New revelations by an international group of journalists show that members of the Chinese communist elite have used offshore tax havens to stash away billions of dollars over the last decade.
A series of articles published by the International Consortium of Investigative Journalists (ICIJ), based in Washington, D.C., demonstrates how Chinese Communist Party officials and their family members have used countries like the British Virgin Islands and the Cook Islands to set up shell companies in which assets and cash can be secretly held.
ICIJ said that the reports come from a massive set of data it received—260 gigabytes, or 160 times the quantity of WikiLeaks cables—on a hard drive mailed anonymously in 2012. After laboriously cleaning and processing the data, ICIJ published its first set of articles in early 2013.
It kept back the China portion until now, and said that nearly 22,000 Chinese clients of companies dealing in offshore structures were identified in the files now under discussion. More Chinese names will be published in a database on Jan. 23, ICIJ said.
Not all uses of such offshore companies are illegal, and in many cases corporate lawyers advise their clients to use offshore structures in doing business in China and Hong Kong. The impression gained from the preponderance of evidence discussed by ICIJ, however, is that Chinese elite—the “red nobility”—has stashed billions in ill-gotten wealth overseas.
Violators identified by ICIJ include most notably members of the families of Xi Jinping, the current chief of the Chinese Communist Party, Wen Jiabao, the former Chinese premier, and Hu Jintao, the former Communist Party leader, as well as a number of other families with deep Party or military backgrounds.
There are also striking absences from “Who’s Who” of the leaks that the ICIJ compiled. None of the family members of Jiang Zemin, the communist leader before Hu Jintao, and his associates—such as Zhou Yongkang, the troubled former security czar, and Zeng Qinghong, a former top Party powerbroker—are implicated in the revelations. This faction has been involved in an intense, behind the scenes struggle for power in the Communist Party with Xi Jinping, Wen Jiabao, and Hu Jintao.
The families of Jiang Zemin, Zhou Yongkang, and Zeng Qinghong have controlled China’s most profitable industries, including petroleum, for over a decade, and are believed to have made huge fortunes for themselves by stealing from those industries.
The anecdotes about the escapades in wealth of the sons of Jiang Zemin and Zeng Qinghong are legendary in China circles.

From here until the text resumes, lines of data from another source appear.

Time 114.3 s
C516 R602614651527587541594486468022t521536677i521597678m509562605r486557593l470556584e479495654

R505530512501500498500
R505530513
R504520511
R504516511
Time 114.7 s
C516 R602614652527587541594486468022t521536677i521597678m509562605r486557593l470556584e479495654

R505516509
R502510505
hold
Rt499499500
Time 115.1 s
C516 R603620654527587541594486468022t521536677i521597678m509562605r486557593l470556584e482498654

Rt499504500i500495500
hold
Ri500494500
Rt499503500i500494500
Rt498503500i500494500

For instance, Zeng Wei, Zeng Qinghong’s son, once bought a nearly $30 million house in an exclusive part of Sydney, and sought to knock it down to build his own, with a waterfall.
There is no way to verify the wealth held by these families, but the accounts and anecdotes that have for years circulated about their activities would indicate that they are far wealthier than those exposed in the current leaks.
ICIJ said that the data it used relates almost entirely to the Singapore-based Portcullis TrustNet and the British Virgin Island-based Commonwealth Trust Limited, and does not purport to capture all offshore dealings by the Chinese elite.
Wen Zhao, a commentator on Party affairs who appears regularly on a segment in the program “Decoding Mainland News” on the New Tang Dynasty Television network, said in a Skype interview that it was possible that the files obtained by ICIJ were part of the batches alleged to have been leaked to Western media during the fractious political warfare that characterized 2012, before current leader Xi Jinping was installed as general secretary in November.
“It’s already an open secret,” Wen said. “Everyone knows that high level communist officials are moving their assets overseas.”
In that year both Bloomberg News and The New York Times published blockbuster exposes of the wealth said to have been amassed by the families of Xi Jinping and Wen Jiabao respectively. The reporters and news organizations said their information all came from publicly available sources (though they decline to make any of the records public) and deny claims that documents were leaked to them.
The head of ICIJ, Gerard Ryle, would seem an unusual choice for advancing a Chinese factional battle. Before joining ICIJ in Washington, D.C., he built a career breaking investigative reports in Australia, where he was once deputy editor of The Canberra Times.
ICIJ on its website does not appear to speculate on who may have sent them the files. Though they indicate that a large number of the documents included clients from Greater China, famously wealthy people from other countries have also been ensnared in the over one-dozen reports about offshore wealth.
According to a business consultant based in Hong Kong who has associated with Chinese officials for a number of decades, it’s common for particular groups of Chinese officials to deal with their own group of financial brokers. So the absence of records relating to Jiang Zemin’s network and family could be explained by the possibility that they used other offshore brokers to those touched on by ICIJ’s data.
That still leaves the ultimate source of the files a mystery.